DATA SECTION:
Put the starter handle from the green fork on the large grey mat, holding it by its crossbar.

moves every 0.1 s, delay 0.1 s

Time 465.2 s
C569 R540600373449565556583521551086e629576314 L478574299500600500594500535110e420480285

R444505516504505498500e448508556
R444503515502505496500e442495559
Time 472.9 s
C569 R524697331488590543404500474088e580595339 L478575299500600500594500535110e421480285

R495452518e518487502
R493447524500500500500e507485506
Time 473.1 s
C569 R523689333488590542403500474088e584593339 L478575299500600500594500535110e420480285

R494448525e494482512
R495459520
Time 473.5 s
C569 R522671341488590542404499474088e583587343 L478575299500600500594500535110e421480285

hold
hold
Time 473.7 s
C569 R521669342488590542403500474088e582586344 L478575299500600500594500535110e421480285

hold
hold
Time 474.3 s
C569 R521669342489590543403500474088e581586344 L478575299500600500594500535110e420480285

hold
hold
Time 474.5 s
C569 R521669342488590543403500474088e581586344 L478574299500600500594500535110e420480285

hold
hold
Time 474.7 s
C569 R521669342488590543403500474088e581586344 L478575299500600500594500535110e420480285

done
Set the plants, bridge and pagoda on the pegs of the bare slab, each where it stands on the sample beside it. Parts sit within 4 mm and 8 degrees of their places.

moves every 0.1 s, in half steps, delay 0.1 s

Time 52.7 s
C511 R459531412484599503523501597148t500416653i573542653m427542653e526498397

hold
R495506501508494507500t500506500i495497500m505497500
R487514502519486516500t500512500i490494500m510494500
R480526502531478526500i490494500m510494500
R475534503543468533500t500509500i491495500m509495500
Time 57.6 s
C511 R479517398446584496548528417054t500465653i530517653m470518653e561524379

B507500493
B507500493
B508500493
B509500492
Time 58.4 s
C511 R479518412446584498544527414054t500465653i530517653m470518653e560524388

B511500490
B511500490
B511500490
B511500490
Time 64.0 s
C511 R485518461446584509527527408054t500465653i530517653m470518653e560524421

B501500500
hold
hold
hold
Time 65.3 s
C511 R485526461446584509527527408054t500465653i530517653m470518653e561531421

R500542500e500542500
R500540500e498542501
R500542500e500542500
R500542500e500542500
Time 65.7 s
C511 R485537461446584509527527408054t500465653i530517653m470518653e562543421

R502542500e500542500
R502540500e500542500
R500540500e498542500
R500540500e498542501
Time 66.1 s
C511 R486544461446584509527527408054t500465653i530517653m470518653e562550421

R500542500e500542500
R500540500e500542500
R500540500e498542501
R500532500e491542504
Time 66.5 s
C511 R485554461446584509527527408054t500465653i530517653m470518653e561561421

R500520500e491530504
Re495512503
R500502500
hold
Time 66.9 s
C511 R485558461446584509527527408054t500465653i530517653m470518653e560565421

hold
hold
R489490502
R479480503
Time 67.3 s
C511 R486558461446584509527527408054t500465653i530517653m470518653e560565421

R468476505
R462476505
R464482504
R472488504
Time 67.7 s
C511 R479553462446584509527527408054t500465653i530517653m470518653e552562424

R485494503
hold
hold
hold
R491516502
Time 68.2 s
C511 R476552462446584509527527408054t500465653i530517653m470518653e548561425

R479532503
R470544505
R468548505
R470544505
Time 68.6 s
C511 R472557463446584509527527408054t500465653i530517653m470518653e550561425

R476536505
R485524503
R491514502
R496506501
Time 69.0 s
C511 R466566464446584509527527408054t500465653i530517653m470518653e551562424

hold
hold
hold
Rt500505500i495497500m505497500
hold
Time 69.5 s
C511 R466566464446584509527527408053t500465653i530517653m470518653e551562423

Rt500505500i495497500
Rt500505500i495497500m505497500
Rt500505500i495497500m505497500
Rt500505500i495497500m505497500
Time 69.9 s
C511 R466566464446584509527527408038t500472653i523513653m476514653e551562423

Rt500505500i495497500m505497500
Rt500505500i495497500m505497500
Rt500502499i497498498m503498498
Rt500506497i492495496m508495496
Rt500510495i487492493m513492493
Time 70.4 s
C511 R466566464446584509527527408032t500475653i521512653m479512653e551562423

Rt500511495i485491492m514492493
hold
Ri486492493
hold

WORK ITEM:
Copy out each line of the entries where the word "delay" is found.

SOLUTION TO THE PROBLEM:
moves every 0.1 s, delay 0.1 s
moves every 0.1 s, in half steps, delay 0.1 s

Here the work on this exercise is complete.